(RxWiki News) Cancer tumors survive and grow in part because of a network of blood vessels they build. This is called angiogenesis. Scientists can't fully explain the process, but are beginning to understand its origins.
Previously, a series of experimental results published from New York and Italy showed evidence that the blood vessel growth in the brain cancer glioblastoma was cancer-based growth, rather than normal blood vessels growing to feed tumors.
Angiogenesis inhibitors such as Avastin (bevacizumab) would only be effective against normal blood vessels, and researchers believed that this explains why drugs in this class stop working after short periods of time as the cancer mutates in response.
"Ask your oncologist about angiogenesis inhibitors."
Now, Charles Eberhart, M.D., Ph.D., chief of neuropathology at the Johns Hopkins University School of Medicine, weighed in on the debate. “In general, we find no evidence in our study that these vessels contain substantial amounts of cancer cells,” he said.
It follows, then, that the mechanism of drugs preventing angiogenesis should remain an effective therapy because they work on normal blood vessels.
“My first reaction to this research was ‘How could this be true?’” says Dr. Eberhart. “Our clinical experience examining tissue from brain cancers does not support it.”

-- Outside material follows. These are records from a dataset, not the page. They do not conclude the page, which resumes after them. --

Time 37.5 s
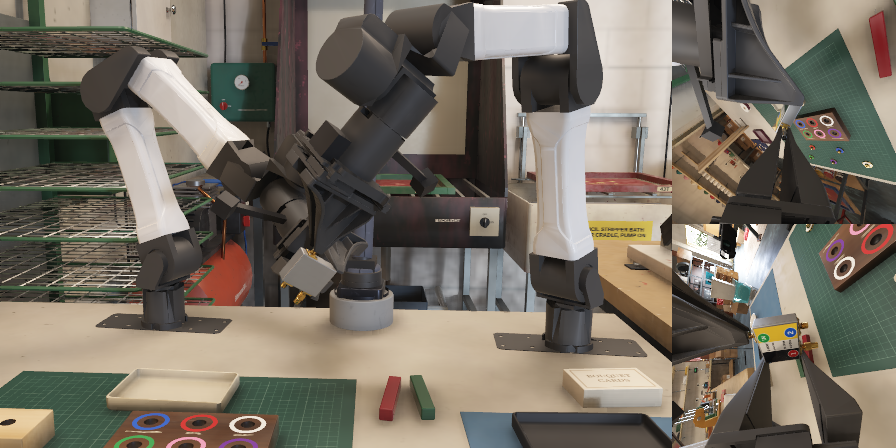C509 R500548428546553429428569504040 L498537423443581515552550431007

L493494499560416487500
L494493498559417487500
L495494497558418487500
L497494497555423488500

Overall, more than a hundred blood vessel samples from different tumors were tested, with less than 10 percent showing any genetic markers that could possibly signify an origin from the cancer.

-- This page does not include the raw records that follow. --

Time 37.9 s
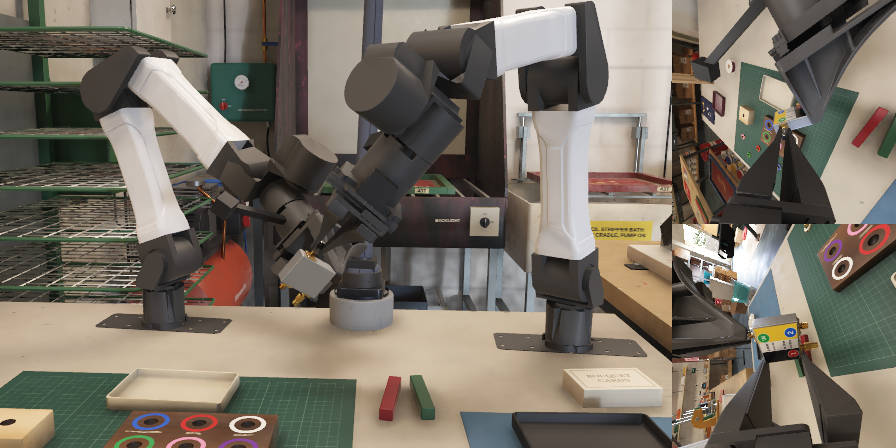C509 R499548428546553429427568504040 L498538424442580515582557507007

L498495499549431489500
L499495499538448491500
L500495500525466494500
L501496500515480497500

If blood vessels inside tumors were being formed purely from cancerous cells, they would not be affected by the angiogenesis-inhibiting drugs, and standard chemotherapy would be just as effective.
Molecular testing could not find presence of biomarkers in significant quantities, and the 10 percent of cells that did show these markers were located on the outer portion of the blood vessel in contact with the tumor, not the inside of the blood vessel which would signify growth.

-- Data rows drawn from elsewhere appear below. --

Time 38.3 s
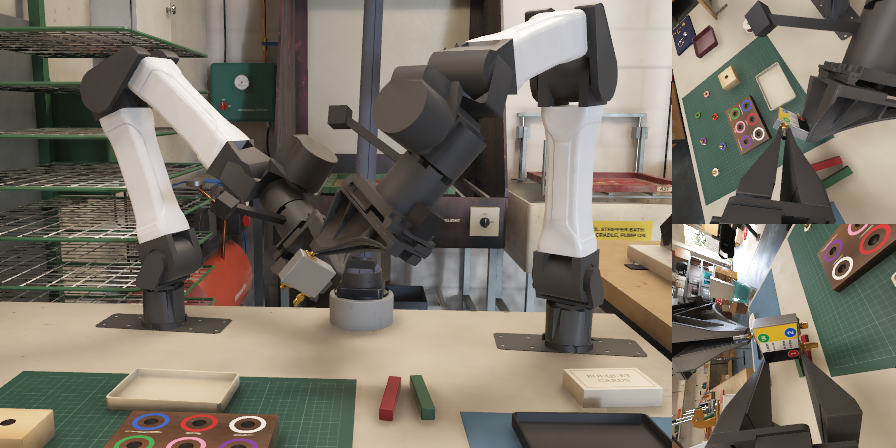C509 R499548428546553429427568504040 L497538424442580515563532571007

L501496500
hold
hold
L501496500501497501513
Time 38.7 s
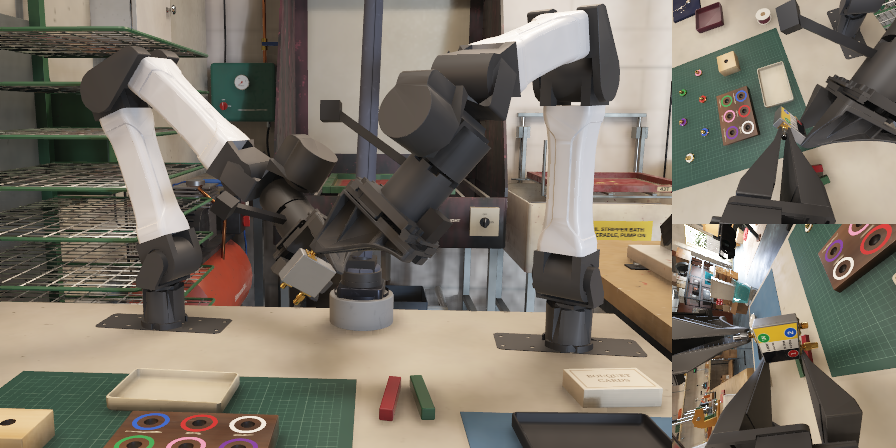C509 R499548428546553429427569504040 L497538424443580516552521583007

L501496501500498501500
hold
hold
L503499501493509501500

One of the components of the recent debate is the accusation that scientists have been evaluating samples of cells without regard for origin, which as described above, alters the interpretation.
The team from Johns Hopkins cites improper laboratory technique as an explanation for the evidence produced by the Italy-New York team of scientists that glioblastoma angiogenesis is cancer related.
First approved by the FDA in 2004, Avastin (bevacizumab) has come into controversy several times, most recently from the announcement by the manufacturer Genentech in February that counterfeit Avastin had been found on the market.
With a cost of $40,000 - $200,000 per year depending on dosage, Avastin currently vies for the title of most expensive pharmaceutical treatment; the majority of national health services and insurance companies deny claims for the drug.
Avastin has FDA approval for use in patients with colorectal, lung, kidney and brain cancers. Approval for use in breast cancer was revoked in 2010.
Results were published in the online journal Oncotarget.
Funding for the study was provided by the National Institutes of Health.